SITC 2025
GemPharmatech was excited to attend the Society for Immunotherapy of Cancer's SITC 2025, which took place Nov. 5-9, in National Harbor, MD. We enjoyed meeting so many of you at our Booth 738!
At GemPharmatech, we offer a comprehensive suite of solutions backed by a broad portfolio of genetically engineered mouse models designed to accelerate your immuno-oncology pipeline research.
Here was an overview of what we can provide:
Genetically Engineered Mouse Models (GEMMs): More than 25,000 strains, including knockout, humanized, and immunodeficient models.
Custom Model Generation: More than 6,000 custom models developed annually using cutting-edge gene-editing technologies.
Preclinical Pharmacology Services: In vivo/in vitro platforms for oncology and immunotherapy studies.
Offsite Breeding & Housing: Flexible programs featuring highly controlled Specific Pathogen-Free (SPF) facilities with a capacity exceeding more than 230,000 cages.

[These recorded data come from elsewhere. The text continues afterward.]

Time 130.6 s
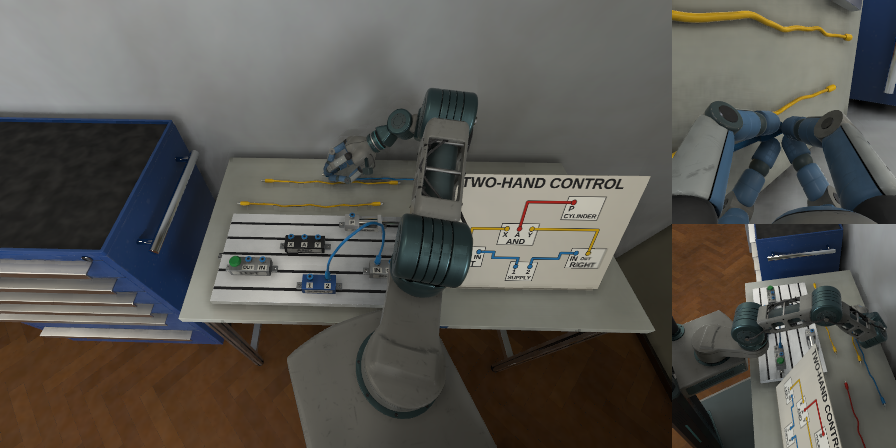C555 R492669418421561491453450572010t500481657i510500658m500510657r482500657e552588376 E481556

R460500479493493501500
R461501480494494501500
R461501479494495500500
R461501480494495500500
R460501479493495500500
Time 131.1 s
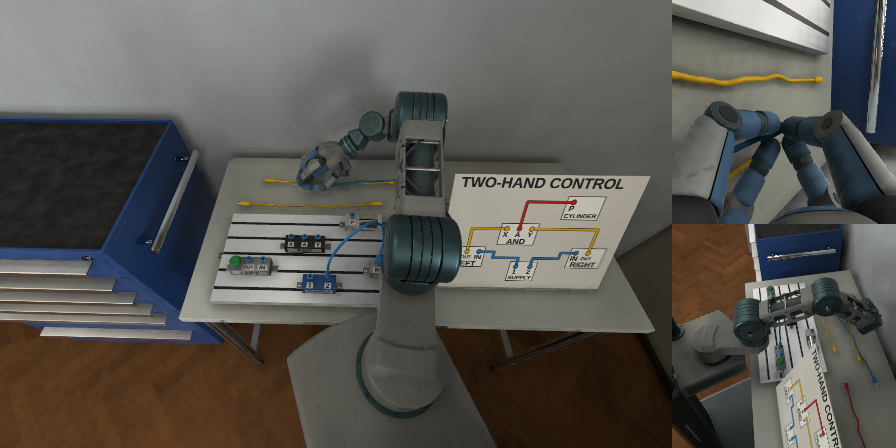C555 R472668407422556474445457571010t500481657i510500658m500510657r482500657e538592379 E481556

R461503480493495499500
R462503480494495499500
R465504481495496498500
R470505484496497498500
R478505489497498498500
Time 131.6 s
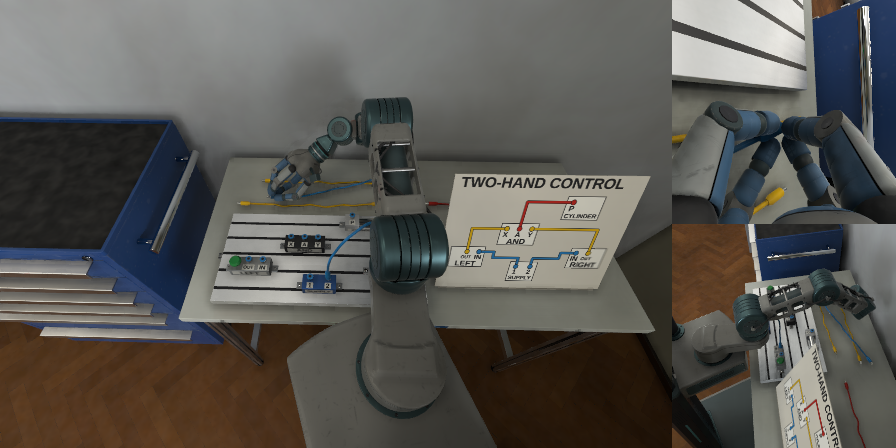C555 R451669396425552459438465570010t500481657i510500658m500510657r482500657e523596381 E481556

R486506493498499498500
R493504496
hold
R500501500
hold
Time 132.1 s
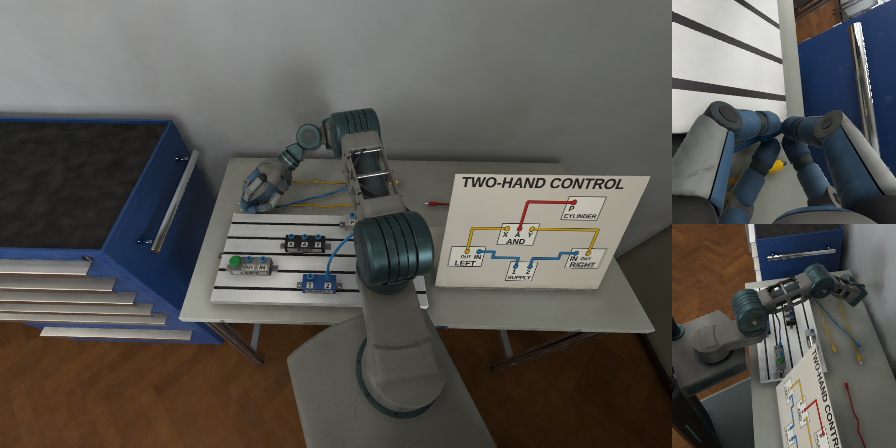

Disease-Specific Models: High-relevance models of cancer and inflammatory diseases.
Collaborative Research Support: Customization, colony management, and technical consultation.
We presented six new scientific posters at SITC, showcasing recent advancements across our preclinical research platforms. The posters featured our latest advancements in humanized mouse models and preclinical immuno-oncology research:
"A Novel Humanized Mouse Model for Preclinical Efficacy Evaluation of Anti-CD47/Anti-SIRPα Therapeutics”
CD47 enables tumor cells to evade phagocytic clearance by interacting with Signal Regulatory Protein α (SIRPα) expressed on macrophages and dendritic cells. Therapeutics targeting the CD47-SIRPα pathway promote tumor elimination via two primary mechanisms: 1) blockade of the CD47-SIRPα interaction to facilitate macrophage-mediated phagocytosis, and 2) Fc-mediated antibody-dependent cellular cytotoxicity (ADCC) and complement-dependent cytotoxicity (CDC). These mechanisms collectively enhance antigen presentation and stimulate adaptive anti-tumor immunity, establishing the CD47-SIRPα axis as a high-priority target in immuno-oncology. To support the translational evaluation of CD47-targeted therapies, GemPharmatech generated a double knock-in mouse strain, BALB/c-hCD47/hSIRPα. This mouse provides a clinically relevant, immunocompetent model for evaluating therapies targeting the CD47-SIRPα axis. It enables comprehensive assessment of efficacy, immune modulation, and safety, thereby addressing key translational challenges in the development of next-generation macrophage checkpoint inhibitors.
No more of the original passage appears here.